The Los Angeles native’s current research centers on finding ways to make environmental health innovations — products such as water filters and clean cookstoves — available to vulnerable populations in the East African nations of Kenya, Uganda, and Rwanda. Her dissertation is titled Developing Markets and Businesses for Environmental Health Innovations. “(These products) protect people against environmental health hazards, which are contaminants in the environment like water contamination and air pollution,” Diana said, noting that while many of these products have been produced, it can be difficult to inform consumers about their benefits and provide easy access to them. “Few people actually know about them, few people can get them, few people can buy them, few people want to buy them, and adopt them.

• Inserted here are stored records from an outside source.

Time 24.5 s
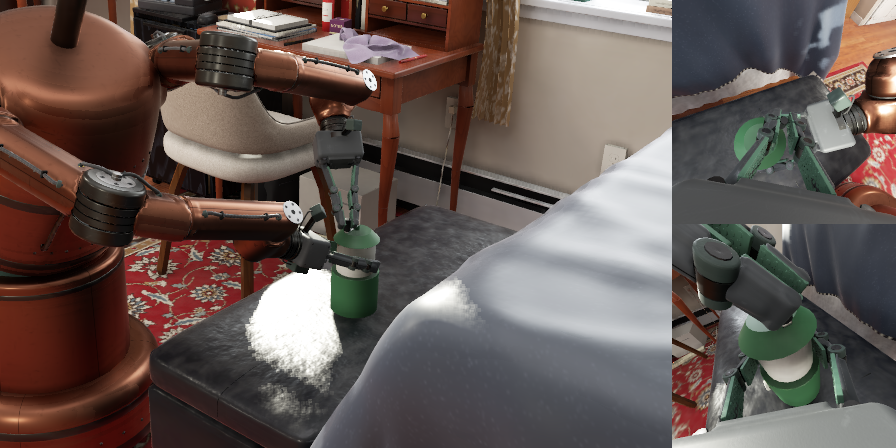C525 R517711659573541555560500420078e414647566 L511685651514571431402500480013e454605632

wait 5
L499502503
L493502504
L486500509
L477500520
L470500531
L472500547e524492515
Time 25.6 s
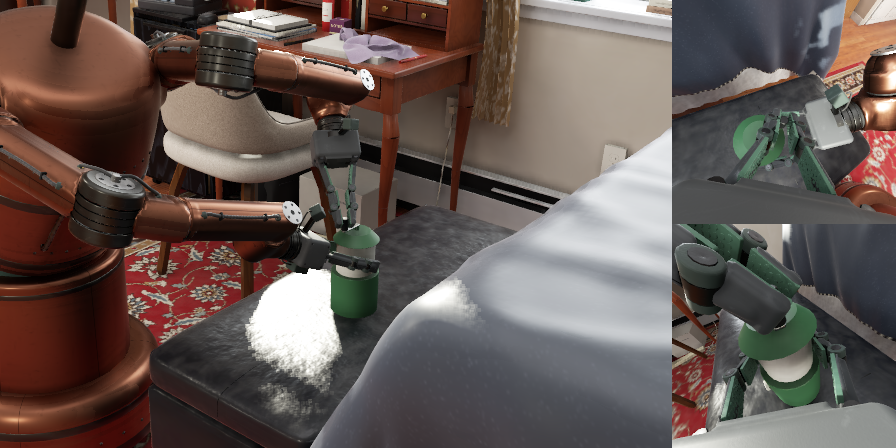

At the same time, with firms, there are so many obstacles to actually providing them.” According to the Clean Cooking Alliance, “Switching to clean cooking – using modern stoves and fuels – transforms lives by improving health, protecting the climate and the environment, empowering women, and helping consumers save time and money. … Cooking without clean stoves and fuels releases toxic pollutants into the environment and endangers the health and well-being of billions across the globe.” The alliance claims more than 400 million people have gained access to clean cooking since its establishment in 2010. The alliance states that clean cooking technologies largely benefit women and children, who spend significant periods of time in the kitchen, as well as time looking for fuel such as wood. According to the alliance, clean cooking can lower blood pressure in pregnant women and increase babies’ birth weight,
Diana Jue-Rajasingh (right) with a resident in rural Rwanda
while reducing the severity and duration of respiratory diseases in children. Diana has dedicated a large part of her professional career to ensuring that she and other “well-resourced people can and should find financially sustainable ways to work in spaces where public and social sector efforts have failed.” Her research in East Africa is a continuation of other international work she’s done. Prior to coming to Michigan Ross, Diana was a social entrepreneur in India, co-founding Essmart, a company that distributed life-improving products such as water filters, clean cookstoves, and agricultural products in rural South India. Her work overseas led her to the work of C.K. Prahalad, reading “The Fortune at the Bottom of the Pyramid,” a book the former Michigan Ross professor co-authored with Stuart Hart. “That’s what inspired me to start the company and also to apply for PhD programs at Ross in particular, because of the legacy of his teachings and work.”